A Mais Valia funciona como um instrumento de contrapartida, ou seja, a Prefeitura deixa de cobrar um parâmetro urbano, uma legislação vigente que não foi obedecida como, por exemplo, uma vaga de carro ausente, uma área de ventilação insuficiente, um andar acima do gabarito permitido e, em troca, cobra um valor por metro quadrado a título de indenização e multa. Assim, legaliza a obra concluída em desacordo com as posturas municipais e, em troca, o contribuinte acaba pagando verdadeiros absurdos pela legalização.

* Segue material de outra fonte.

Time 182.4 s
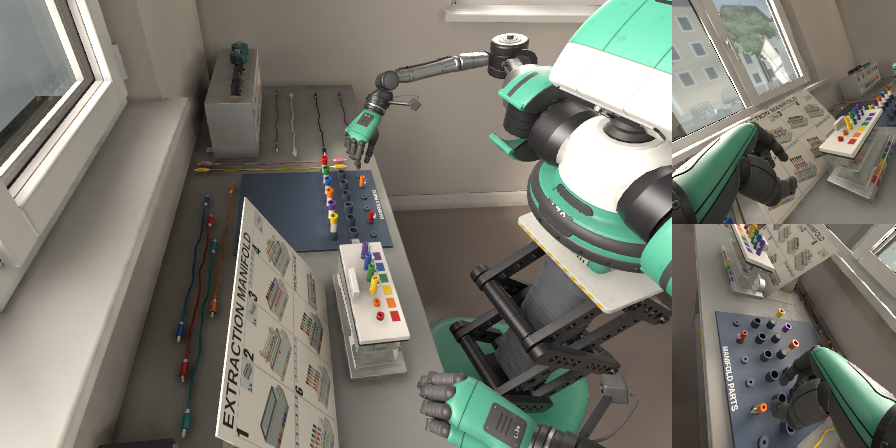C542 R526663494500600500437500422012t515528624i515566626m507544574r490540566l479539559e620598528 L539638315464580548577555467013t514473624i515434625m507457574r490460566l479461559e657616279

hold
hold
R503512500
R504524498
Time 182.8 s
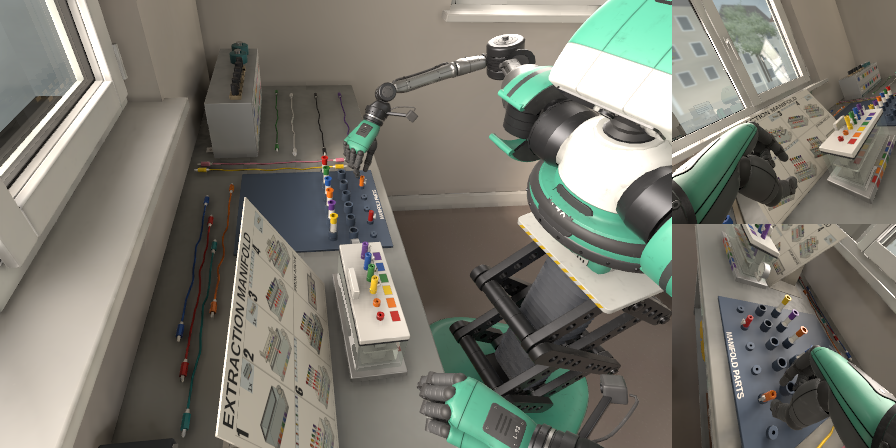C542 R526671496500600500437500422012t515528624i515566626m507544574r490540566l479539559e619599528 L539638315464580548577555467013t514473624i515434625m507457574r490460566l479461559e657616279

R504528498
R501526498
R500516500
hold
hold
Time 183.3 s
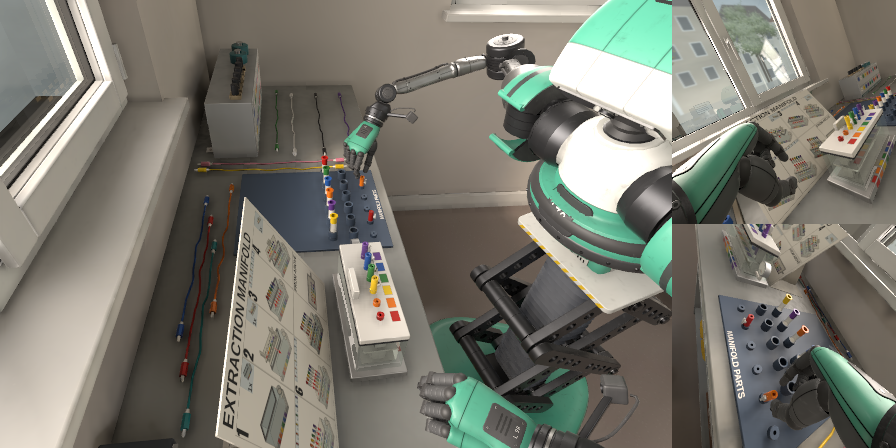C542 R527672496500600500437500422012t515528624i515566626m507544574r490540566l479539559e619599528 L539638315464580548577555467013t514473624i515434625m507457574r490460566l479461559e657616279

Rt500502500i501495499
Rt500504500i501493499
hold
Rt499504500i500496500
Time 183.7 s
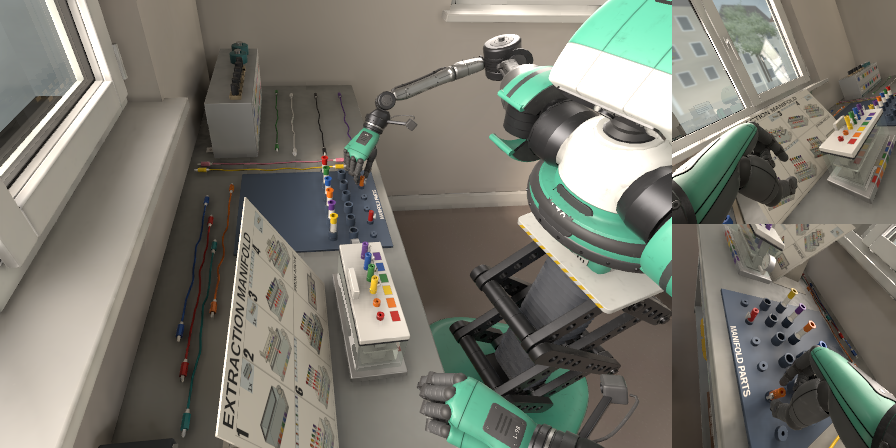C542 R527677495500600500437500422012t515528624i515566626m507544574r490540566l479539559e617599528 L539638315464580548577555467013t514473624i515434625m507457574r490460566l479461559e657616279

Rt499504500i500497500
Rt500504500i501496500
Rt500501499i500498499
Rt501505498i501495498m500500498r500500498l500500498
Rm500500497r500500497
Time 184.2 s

Isso pode ser muito vantajoso para aquele contribuinte que fez uma cobertura na beira da praia do Recreio, ultrapassando o gabarito permitido e ocupando área maior que a exigida. Com o pagamento de Mais Valia, terá seu imóvel valorizado com a legalização, e facilmente inserido no mercado imobiliário. No entanto, é totalmente desproporcional quando a mesma lei abraça um imóvel na Zona Norte, o qual foi edificado com uma garagem no afastamento frontal. Seguindo o princípio da igualdade, as mesmas alíquotas aplicadas na Zona Norte são aplicadas na Zona Sul. Isso leva a valores absurdos quando o caso em questão é a legalização de imóveis em áreas mais carentes. A Mais Valia ficou em vigor até 22 de janeiro de 2010.

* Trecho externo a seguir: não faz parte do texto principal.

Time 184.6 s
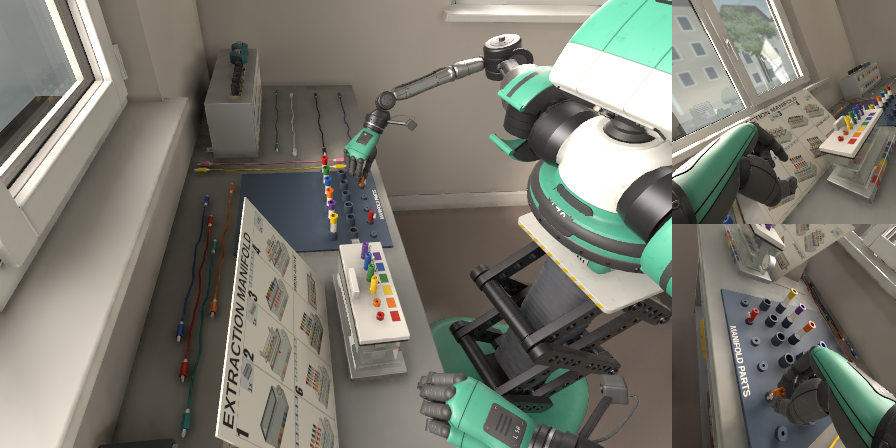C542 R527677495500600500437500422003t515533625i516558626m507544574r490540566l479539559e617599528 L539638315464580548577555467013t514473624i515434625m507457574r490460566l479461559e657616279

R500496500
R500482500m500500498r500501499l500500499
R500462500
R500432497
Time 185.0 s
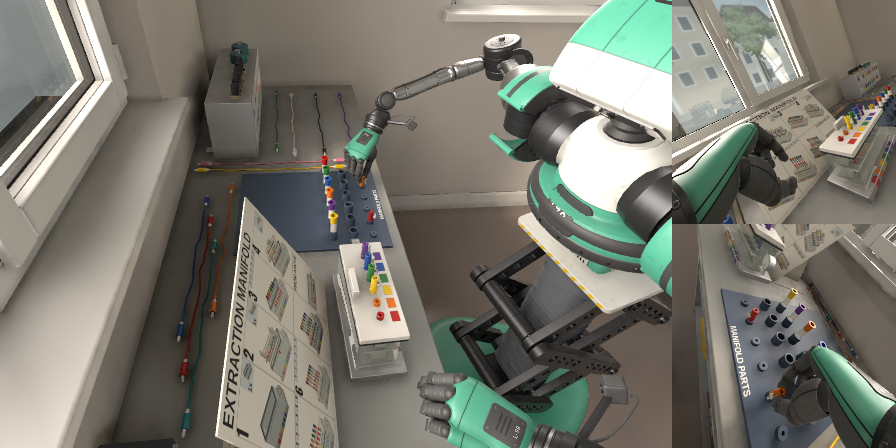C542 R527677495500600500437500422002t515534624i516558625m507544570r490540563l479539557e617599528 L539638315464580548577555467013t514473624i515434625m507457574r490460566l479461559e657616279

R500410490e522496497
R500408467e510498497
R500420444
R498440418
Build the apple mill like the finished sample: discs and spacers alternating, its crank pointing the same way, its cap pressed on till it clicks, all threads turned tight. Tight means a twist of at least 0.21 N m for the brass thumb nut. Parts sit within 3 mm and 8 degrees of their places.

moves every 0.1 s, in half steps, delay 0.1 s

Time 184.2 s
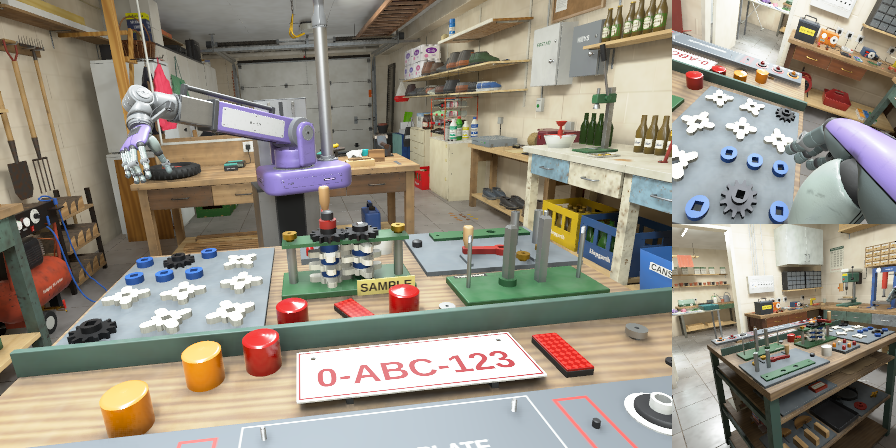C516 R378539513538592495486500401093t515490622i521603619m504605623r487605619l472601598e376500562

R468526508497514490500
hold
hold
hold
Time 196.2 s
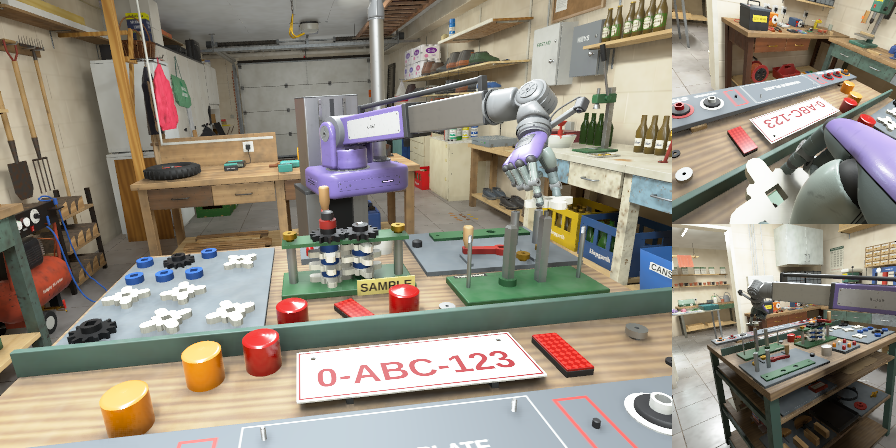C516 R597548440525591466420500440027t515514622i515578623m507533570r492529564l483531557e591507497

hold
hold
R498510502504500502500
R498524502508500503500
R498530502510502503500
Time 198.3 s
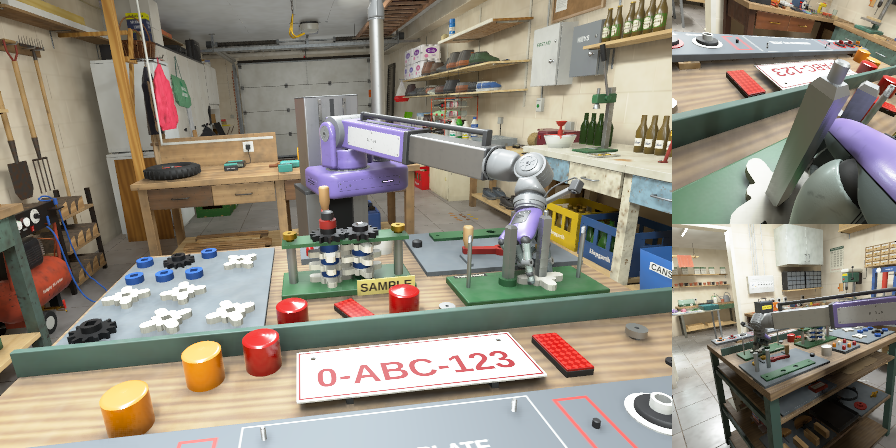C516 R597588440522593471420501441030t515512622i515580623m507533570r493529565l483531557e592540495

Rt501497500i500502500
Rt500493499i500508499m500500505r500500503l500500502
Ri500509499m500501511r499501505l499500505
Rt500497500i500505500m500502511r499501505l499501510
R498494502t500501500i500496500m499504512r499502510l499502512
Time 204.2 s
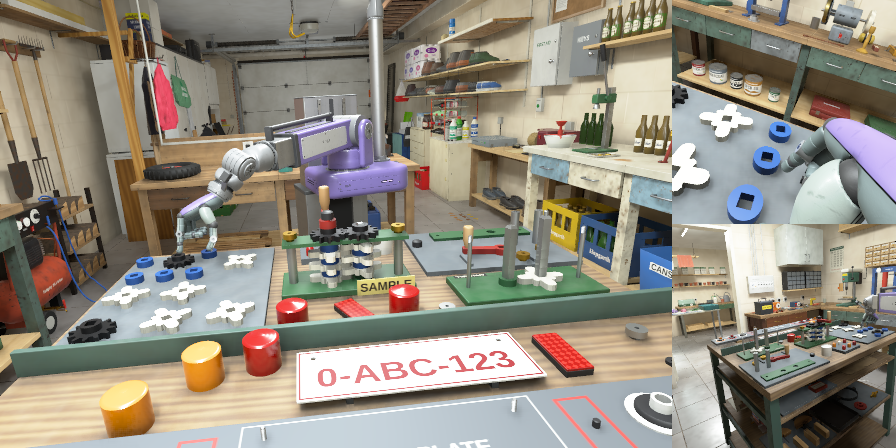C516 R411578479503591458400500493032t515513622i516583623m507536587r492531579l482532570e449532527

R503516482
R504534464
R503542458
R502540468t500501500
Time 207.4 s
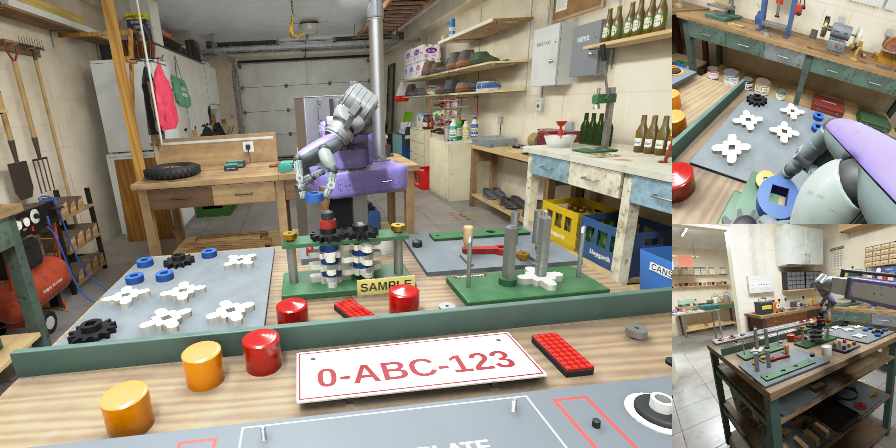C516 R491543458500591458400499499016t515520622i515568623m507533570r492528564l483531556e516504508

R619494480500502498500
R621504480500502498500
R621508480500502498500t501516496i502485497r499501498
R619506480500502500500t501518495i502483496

A crescente oferta de financiamento imobiliário pela Caixa Econômica Federal reascendeu na população o sonho da casa própria. Os programas sociais, como o “Minha Casa, Minha Vida”, deram um grande impulso no ramo de compra e venda de imóveis, construção civil e mercado de materiais, criando vários empregos e aquecendo a economia. Soma-se a esse quadro a expectativa de realização dos Jogos Olímpicos e Copa do Mundo no País. A mudança de política de financiamento imobiliário praticado pela Caixa Econômica e demais agentes financeiros também impulsionou o mercado. O financiamento em que antes o mutuário pagava por vinte anos e, ao final, ainda tinha saldo devedor, hoje tem a facilidade de utilizar recursos do Fundo de Garantia por Tempo de Serviço (FGTS) e da Caderneta de Poupança, com prestações decrescentes e com maior facilidade de obter a aprovação do crédito.

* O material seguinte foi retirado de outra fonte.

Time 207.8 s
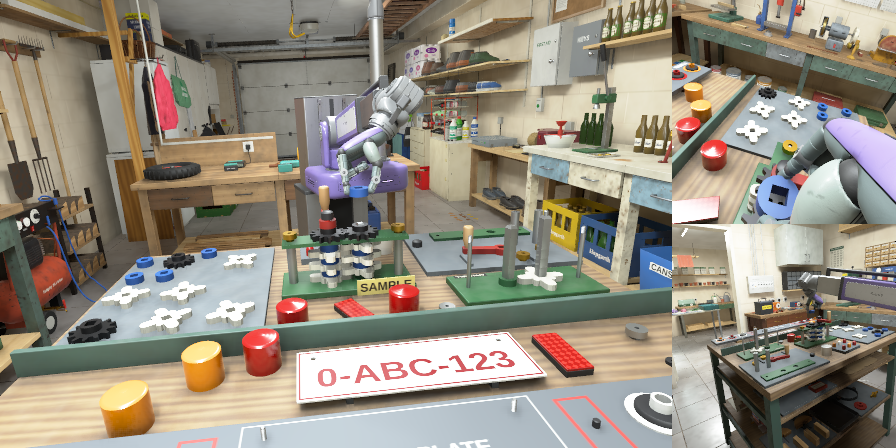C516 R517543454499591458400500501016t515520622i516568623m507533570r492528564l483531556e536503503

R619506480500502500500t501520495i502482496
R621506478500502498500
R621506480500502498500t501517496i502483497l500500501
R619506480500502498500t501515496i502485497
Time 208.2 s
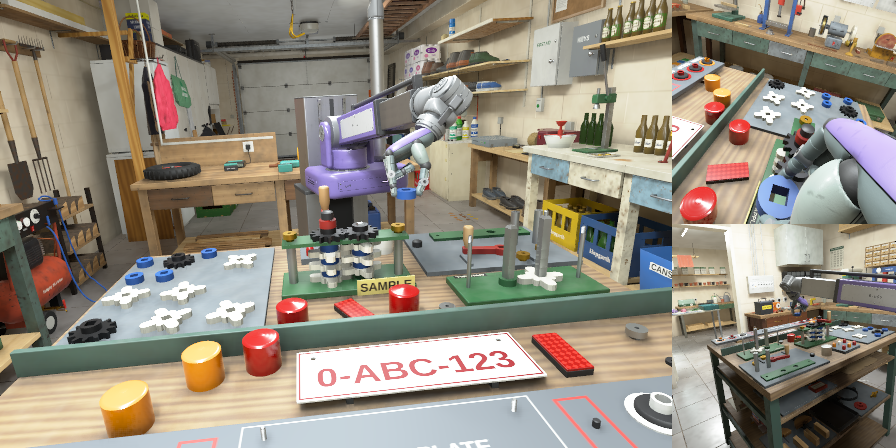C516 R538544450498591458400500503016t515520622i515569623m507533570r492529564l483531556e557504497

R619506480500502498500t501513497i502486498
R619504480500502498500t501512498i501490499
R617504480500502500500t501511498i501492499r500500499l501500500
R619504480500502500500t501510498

Tudo isso leva a uma necessidade de buscar o imóvel legal, aquele que pode ser inserido no mercado imobiliário e absorvido através de financiamento, com cumprimento das normas e exigências para ser aceito como garantia hipotecária. Não basta que o imóvel esteja em dia com suas obrigações tributárias, com o devido pagamento do IPTU, de acordo com a área existente no local. É necessário que tenha passado pelo devido processo legal administrativo junto à Secretaria de Urbanismo e Secretaria de Fazenda, para depois ser apresentado ao competente Registro Geral de Imóveis, com a comprovação do pagamento do INSS referente à obra. Só assim pode-se ter um imóvel pronto para ser inserido no crescente mercado imobiliário.